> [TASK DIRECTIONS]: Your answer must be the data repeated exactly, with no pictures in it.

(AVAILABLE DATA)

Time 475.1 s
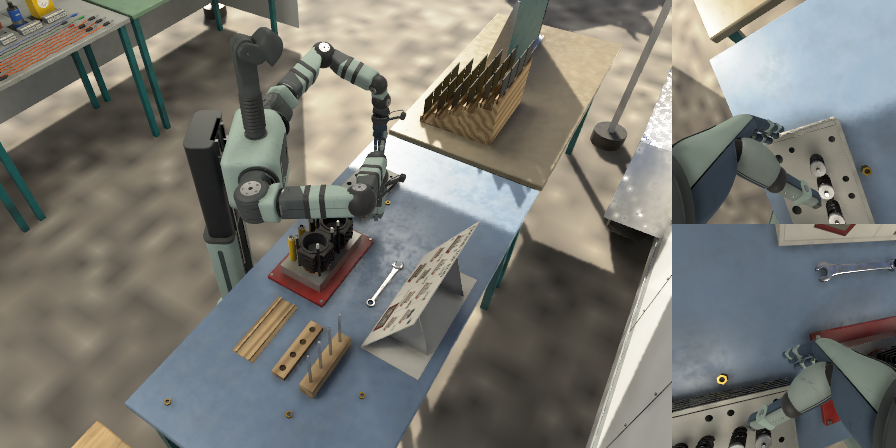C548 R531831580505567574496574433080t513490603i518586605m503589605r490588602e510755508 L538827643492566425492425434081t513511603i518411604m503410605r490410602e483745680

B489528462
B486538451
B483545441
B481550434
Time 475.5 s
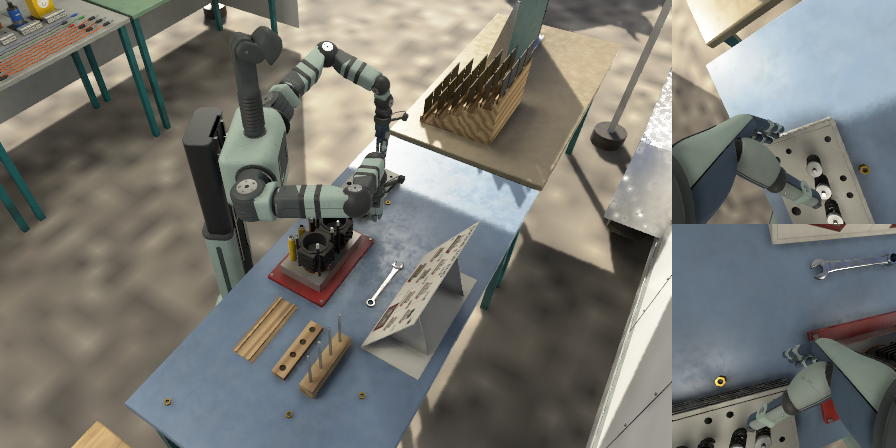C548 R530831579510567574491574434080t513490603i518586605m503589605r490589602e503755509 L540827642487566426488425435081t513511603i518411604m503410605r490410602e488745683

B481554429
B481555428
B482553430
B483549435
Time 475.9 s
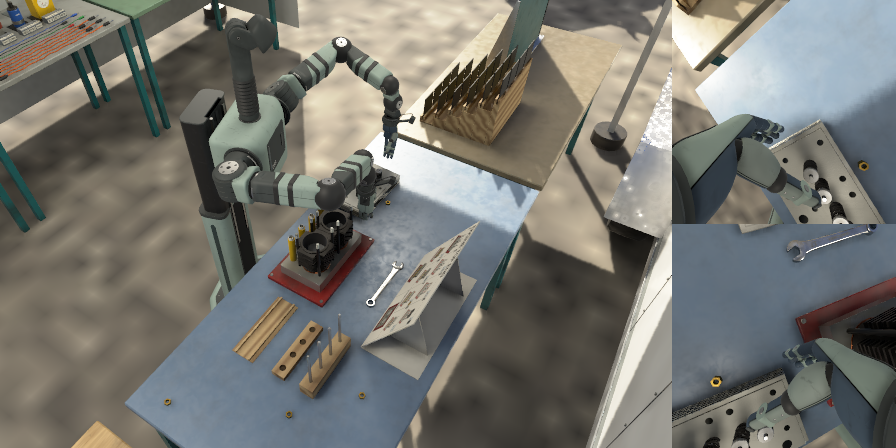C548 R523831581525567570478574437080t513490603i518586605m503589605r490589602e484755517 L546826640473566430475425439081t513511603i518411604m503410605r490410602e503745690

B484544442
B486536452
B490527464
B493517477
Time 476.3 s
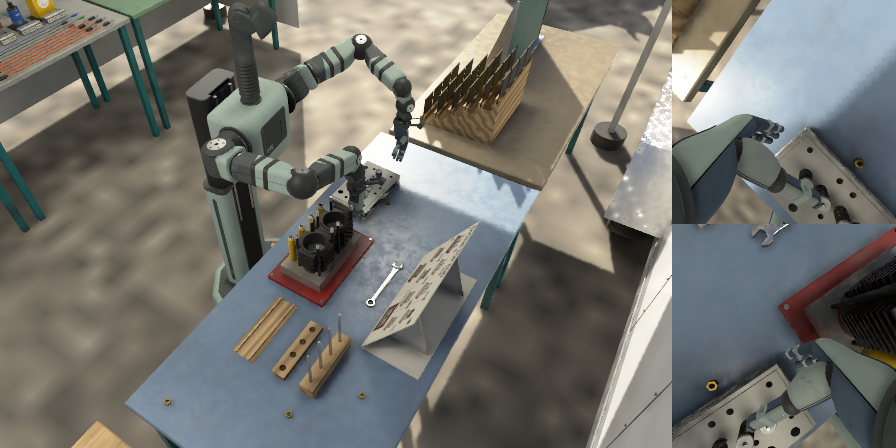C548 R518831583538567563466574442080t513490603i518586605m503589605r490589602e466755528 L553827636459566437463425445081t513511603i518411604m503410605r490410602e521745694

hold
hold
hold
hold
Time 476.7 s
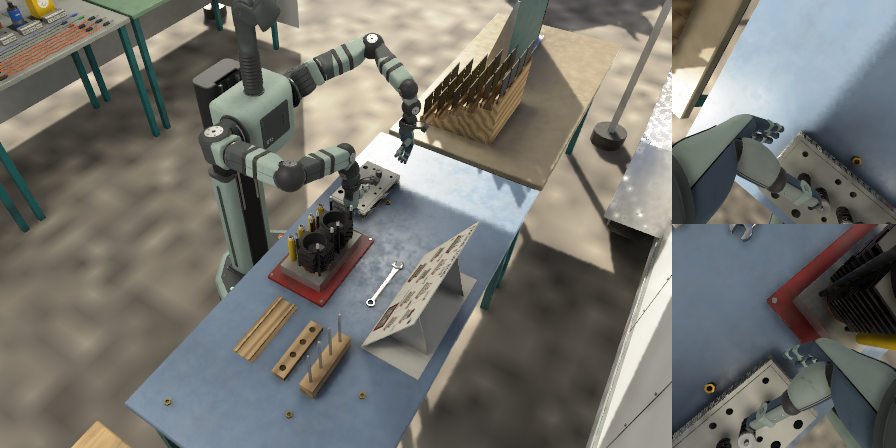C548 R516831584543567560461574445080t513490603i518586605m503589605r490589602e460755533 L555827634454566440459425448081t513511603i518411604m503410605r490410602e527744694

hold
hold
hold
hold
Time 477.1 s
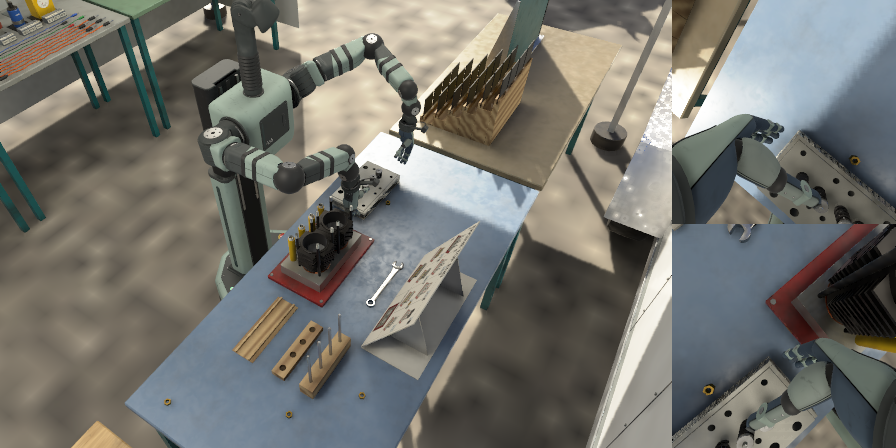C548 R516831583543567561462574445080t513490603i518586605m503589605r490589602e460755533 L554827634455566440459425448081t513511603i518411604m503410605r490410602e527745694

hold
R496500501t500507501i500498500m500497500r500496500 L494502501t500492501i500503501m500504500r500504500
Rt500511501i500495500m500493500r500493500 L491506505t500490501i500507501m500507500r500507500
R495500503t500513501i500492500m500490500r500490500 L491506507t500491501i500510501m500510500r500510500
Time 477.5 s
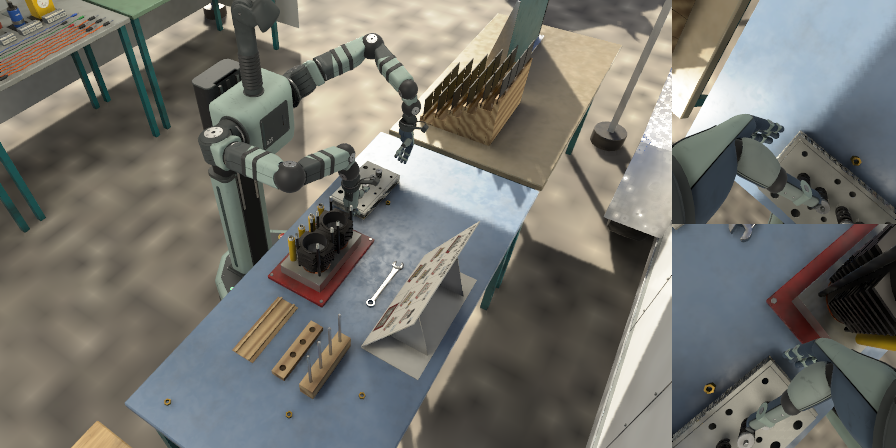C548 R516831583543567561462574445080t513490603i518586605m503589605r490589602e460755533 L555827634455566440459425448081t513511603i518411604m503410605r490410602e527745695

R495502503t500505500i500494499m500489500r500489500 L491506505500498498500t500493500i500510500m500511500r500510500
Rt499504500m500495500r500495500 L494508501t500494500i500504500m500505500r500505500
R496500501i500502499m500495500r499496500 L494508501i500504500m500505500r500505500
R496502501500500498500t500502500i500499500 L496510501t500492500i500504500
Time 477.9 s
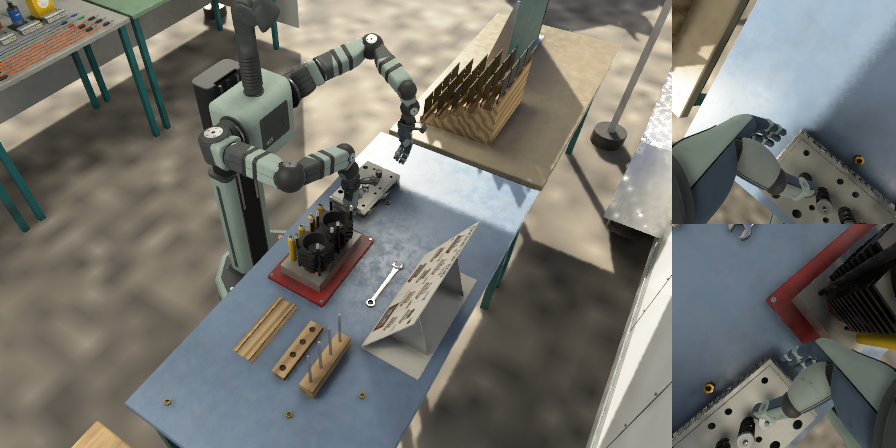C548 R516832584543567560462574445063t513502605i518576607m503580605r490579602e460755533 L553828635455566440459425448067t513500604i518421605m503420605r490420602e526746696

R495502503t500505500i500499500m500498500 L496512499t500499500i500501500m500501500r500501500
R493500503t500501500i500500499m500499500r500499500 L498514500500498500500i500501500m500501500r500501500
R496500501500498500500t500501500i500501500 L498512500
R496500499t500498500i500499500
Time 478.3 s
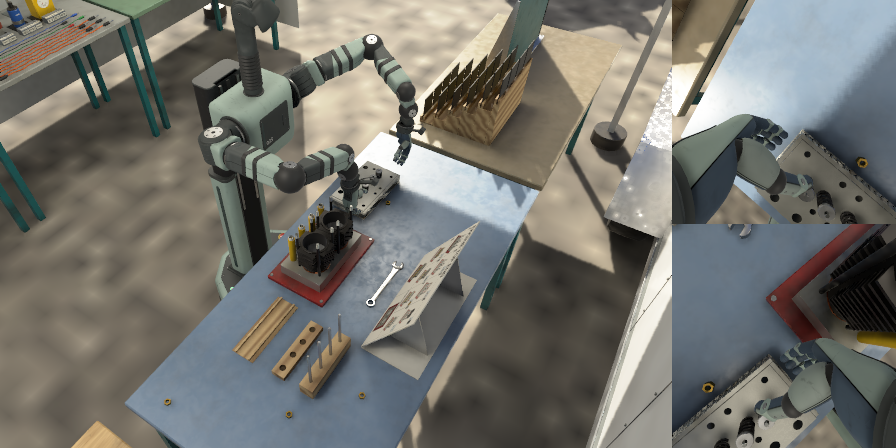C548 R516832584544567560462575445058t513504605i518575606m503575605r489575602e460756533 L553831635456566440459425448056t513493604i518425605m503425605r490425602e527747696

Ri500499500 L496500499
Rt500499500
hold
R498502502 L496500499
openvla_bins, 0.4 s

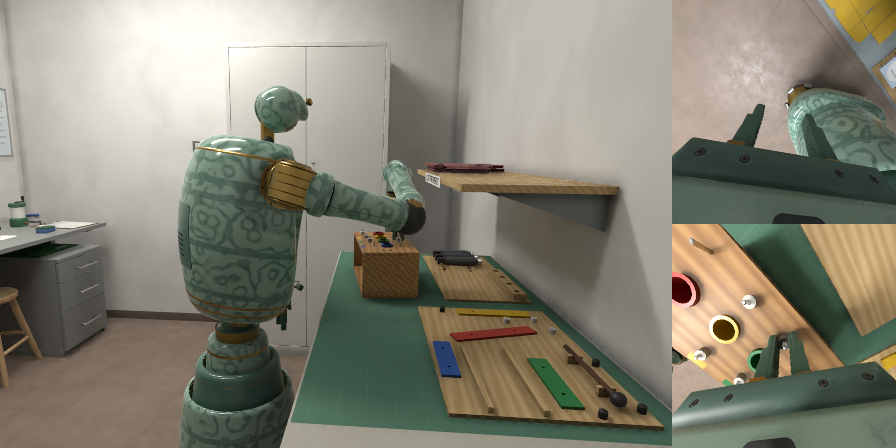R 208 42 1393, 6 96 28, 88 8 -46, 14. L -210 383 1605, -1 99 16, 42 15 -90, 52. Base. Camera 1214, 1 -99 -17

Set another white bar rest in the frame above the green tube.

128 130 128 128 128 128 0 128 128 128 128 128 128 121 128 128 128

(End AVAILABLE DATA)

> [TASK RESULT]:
Time 475.1 s
C548 R531831580505567574496574433080t513490603i518586605m503589605r490588602e510755508 L538827643492566425492425434081t513511603i518411604m503410605r490410602e483745680

B489528462
B486538451
B483545441
B481550434
Time 475.5 s
C548 R530831579510567574491574434080t513490603i518586605m503589605r490589602e503755509 L540827642487566426488425435081t513511603i518411604m503410605r490410602e488745683

B481554429
B481555428
B482553430
B483549435
Time 475.9 s
C548 R523831581525567570478574437080t513490603i518586605m503589605r490589602e484755517 L546826640473566430475425439081t513511603i518411604m503410605r490410602e503745690

B484544442
B486536452
B490527464
B493517477
Time 476.3 s
C548 R518831583538567563466574442080t513490603i518586605m503589605r490589602e466755528 L553827636459566437463425445081t513511603i518411604m503410605r490410602e521745694

hold
hold
hold
hold
Time 476.7 s
C548 R516831584543567560461574445080t513490603i518586605m503589605r490589602e460755533 L555827634454566440459425448081t513511603i518411604m503410605r490410602e527744694

hold
hold
hold
hold
Time 477.1 s
C548 R516831583543567561462574445080t513490603i518586605m503589605r490589602e460755533 L554827634455566440459425448081t513511603i518411604m503410605r490410602e527745694

hold
R496500501t500507501i500498500m500497500r500496500 L494502501t500492501i500503501m500504500r500504500
Rt500511501i500495500m500493500r500493500 L491506505t500490501i500507501m500507500r500507500
R495500503t500513501i500492500m500490500r500490500 L491506507t500491501i500510501m500510500r500510500
Time 477.5 s
C548 R516831583543567561462574445080t513490603i518586605m503589605r490589602e460755533 L555827634455566440459425448081t513511603i518411604m503410605r490410602e527745695

R495502503t500505500i500494499m500489500r500489500 L491506505500498498500t500493500i500510500m500511500r500510500
Rt499504500m500495500r500495500 L494508501t500494500i500504500m500505500r500505500
R496500501i500502499m500495500r499496500 L494508501i500504500m500505500r500505500
R496502501500500498500t500502500i500499500 L496510501t500492500i500504500
Time 477.9 s
C548 R516832584543567560462574445063t513502605i518576607m503580605r490579602e460755533 L553828635455566440459425448067t513500604i518421605m503420605r490420602e526746696

R495502503t500505500i500499500m500498500 L496512499t500499500i500501500m500501500r500501500
R493500503t500501500i500500499m500499500r500499500 L498514500500498500500i500501500m500501500r500501500
R496500501500498500500t500501500i500501500 L498512500
R496500499t500498500i500499500
Time 478.3 s
C548 R516832584544567560462575445058t513504605i518575606m503575605r489575602e460756533 L553831635456566440459425448056t513493604i518425605m503425605r490425602e527747696

Ri500499500 L496500499
Rt500499500
hold
R498502502 L496500499
openvla_bins, 0.4 s

R 208 42 1393, 6 96 28, 88 8 -46, 14. L -210 383 1605, -1 99 16, 42 15 -90, 52. Base. Camera 1214, 1 -99 -17

Set another white bar rest in the frame above the green tube.

128 130 128 128 128 128 0 128 128 128 128 128 128 121 128 128 128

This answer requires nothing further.